Introduction / Context:
This problem tests knowledge of combinations and the idea that any four distinct points on a circle determine a unique cyclic quadrilateral. The key realisation is that we are selecting sets of four points regardless of their order, so combinations are used instead of permutations.

Given Data / Assumptions:

• There are 12 distinct points on the circumference of a circle.
• Every set of 4 distinct points on the circle determines exactly one cyclic quadrilateral.
• No three points are collinear except at the circle, so we do not have degeneracies.
• Order of vertices in naming the quadrilateral does not matter.

Concept / Approach:
To form a quadrilateral, we need to choose 4 distinct vertices. Because the quadrilateral is determined entirely by which 4 points are selected, we just count how many 4 element subsets can be chosen from the 12 points. This is exactly the combination C(12,4). No extra factor is needed for different orderings because the shape is the same regardless of the direction in which vertices are listed.

Step-by-Step Solution:
Number of ways to choose 4 vertices from 12 points = C(12,4). Compute C(12,4) = 12! / (4! * 8!). Simplify using product form: C(12,4) = (12 * 11 * 10 * 9) / (4 * 3 * 2 * 1). First compute the numerator: 12 * 11 = 132, 10 * 9 = 90, then 132 * 90 = 11880. Compute the denominator: 4 * 3 * 2 * 1 = 24. Now divide 11880 / 24. 24 * 495 = 11880, so C(12,4) = 495.

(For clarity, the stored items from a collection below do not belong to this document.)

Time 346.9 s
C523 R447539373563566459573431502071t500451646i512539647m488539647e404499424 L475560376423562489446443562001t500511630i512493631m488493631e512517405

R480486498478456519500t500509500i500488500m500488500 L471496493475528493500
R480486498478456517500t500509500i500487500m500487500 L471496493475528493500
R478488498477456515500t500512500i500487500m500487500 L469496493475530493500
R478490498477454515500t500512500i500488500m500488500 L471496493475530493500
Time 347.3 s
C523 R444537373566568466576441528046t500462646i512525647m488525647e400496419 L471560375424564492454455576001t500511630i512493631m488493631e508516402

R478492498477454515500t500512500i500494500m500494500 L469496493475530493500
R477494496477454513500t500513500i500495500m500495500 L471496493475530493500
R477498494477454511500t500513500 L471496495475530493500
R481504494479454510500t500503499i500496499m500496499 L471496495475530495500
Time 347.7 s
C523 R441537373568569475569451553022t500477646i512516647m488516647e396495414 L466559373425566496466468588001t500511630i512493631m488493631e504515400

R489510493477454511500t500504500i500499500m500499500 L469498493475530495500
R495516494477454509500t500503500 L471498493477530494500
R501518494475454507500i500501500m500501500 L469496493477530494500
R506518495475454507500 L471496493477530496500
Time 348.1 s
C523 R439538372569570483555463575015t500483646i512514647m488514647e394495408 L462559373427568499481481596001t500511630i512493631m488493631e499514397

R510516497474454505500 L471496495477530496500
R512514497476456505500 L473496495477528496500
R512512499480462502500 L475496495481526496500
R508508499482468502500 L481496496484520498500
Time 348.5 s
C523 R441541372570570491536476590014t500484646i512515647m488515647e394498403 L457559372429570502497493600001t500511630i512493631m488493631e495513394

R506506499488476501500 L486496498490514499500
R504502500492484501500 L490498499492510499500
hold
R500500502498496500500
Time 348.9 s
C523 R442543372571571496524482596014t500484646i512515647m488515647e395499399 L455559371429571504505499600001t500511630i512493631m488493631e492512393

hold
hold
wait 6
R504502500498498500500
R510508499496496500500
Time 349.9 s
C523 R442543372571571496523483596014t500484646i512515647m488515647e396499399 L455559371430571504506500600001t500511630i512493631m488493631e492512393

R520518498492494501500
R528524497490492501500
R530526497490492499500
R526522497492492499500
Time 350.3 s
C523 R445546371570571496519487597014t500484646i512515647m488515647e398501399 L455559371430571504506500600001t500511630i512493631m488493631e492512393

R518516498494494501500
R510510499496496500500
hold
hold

Verification / Alternative check:
An approximate way to confirm: C(12,4) should be less than 12^4 (which is 20736) and more than 12^3 (which is 1728) divided by a small factor, so a value in the low hundreds is expected. Also, C(12,4) equals C(12,8) by symmetry, and both correspond to choosing a relatively small subset from 12. The exact arithmetic 11880 / 24 cleanly gives 495, confirming the calculation.

Why Other Options Are Wrong:

• 500: A rounded figure, not a true combination result.
• 490: Close but not equal to C(12,4), reflects a small arithmetic error.
• 540: Too large; there is no combination of integer factorials from this problem that yields 540.

Common Pitfalls:
Students sometimes think that the circular nature of the points changes the count for quadrilaterals, but for selecting vertices it does not, because any choice of 4 points on the circle gives a unique cyclic quadrilateral. A more serious mistake is to use permutations P(12,4) instead of combinations, which would overcount arrangements of the same quadrilateral many times. The rule is simple: when only which points are chosen matters, not their order, always use combinations.

Final Answer:
The number of distinct cyclic quadrilaterals that can be formed is 495.